The Effect of Analytical Error and Individual Biological Variation of Hemoglobin A1c on the Risk of Misclassification of Diabetes and Pre-Diabetes American Diabetes Association Diagnostic Criteria

Background & Aims: While HbA1c methods have improved, commercial methods continue to have ±5%bias (e.g. For a target of 53.5 mmol/mol: 50.8 to 56.2; For a target of 7.0%: 6.65 to 7.35%) in proficiency testing programs. The aim of this study was to evaluate the influence of HbA1c analytical error on misclassification of patients using diagnostic criteria outlined by the American Diabetes Association (ADA). Methods: NHANES 2015 HbA1c dataset was used as a population sample (n=6326) for simulation studies: prevalence of 11.0% diabetics by HbA1c. HbA1c results were categorized using ADA criteria as healthy, pre-diabetic or diabetic.

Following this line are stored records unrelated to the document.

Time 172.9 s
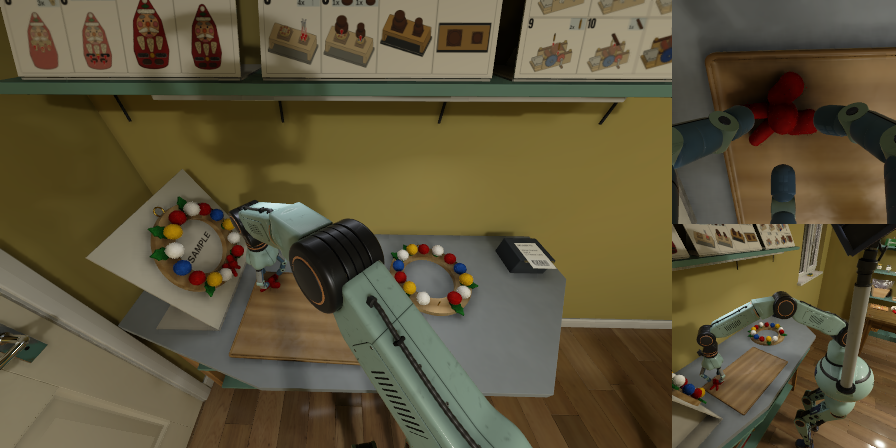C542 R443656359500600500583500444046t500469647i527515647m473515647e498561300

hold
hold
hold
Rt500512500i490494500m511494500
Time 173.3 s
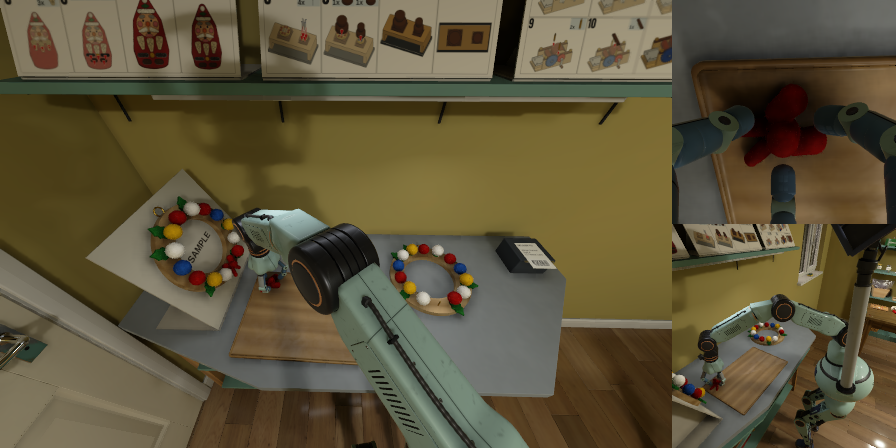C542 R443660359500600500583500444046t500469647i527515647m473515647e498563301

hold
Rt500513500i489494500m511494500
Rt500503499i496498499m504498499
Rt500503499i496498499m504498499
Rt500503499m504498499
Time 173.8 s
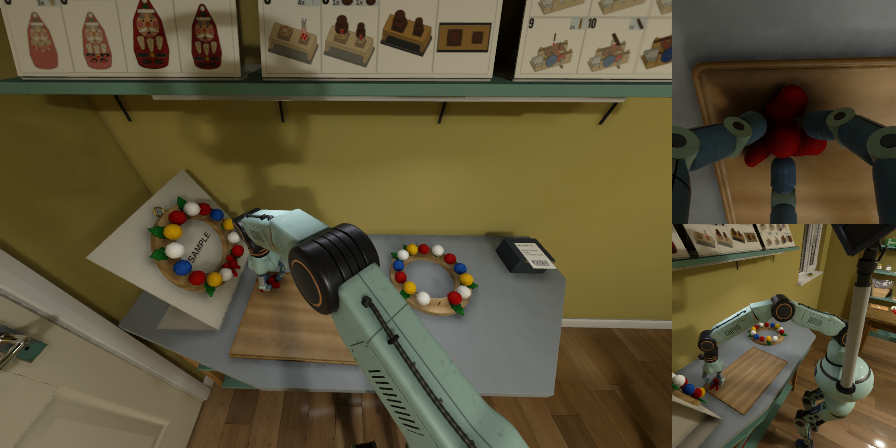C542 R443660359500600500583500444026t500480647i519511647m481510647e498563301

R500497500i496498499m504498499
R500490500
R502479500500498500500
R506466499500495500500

HbA1c concentrations were then modified in a statistical model by addition of bias, imprecision and biological variation. The fraction of modified HbA1c results misclassified between ADA healthy, pre-diabetic and diabetic groups was assessed. Results: The fractions of HbA1c results misclassified as functions of bias and precision were determined. Representative results were: (A) Biologic variation of HbA1c alone misclassified: 7% of Healthy values as Pre-diabetics, 15% of Pre-diabetics as Healthy, 1 % of Pre-diabetics as Diabetic, and 2% of Diabetic as Pre-diabetics. (B) Addition of 2% precision and -5% bias misclassified: 62% of Pre-diabetics as Healthy and 16% of Diabetics as Pre-diabetics. (C) Addition of 2% precision and +5% bias misclassified: 25% of Healthy patients as Pre-diabetics and 17% of Pre-diabetics as Diabetic. Conclusions: This simulation model demonstrated significant risk of misclassification errors of diabetics, pre-diabetics and healthy patients due to bias of HbA1c methods and demonstrated minor influence of precision.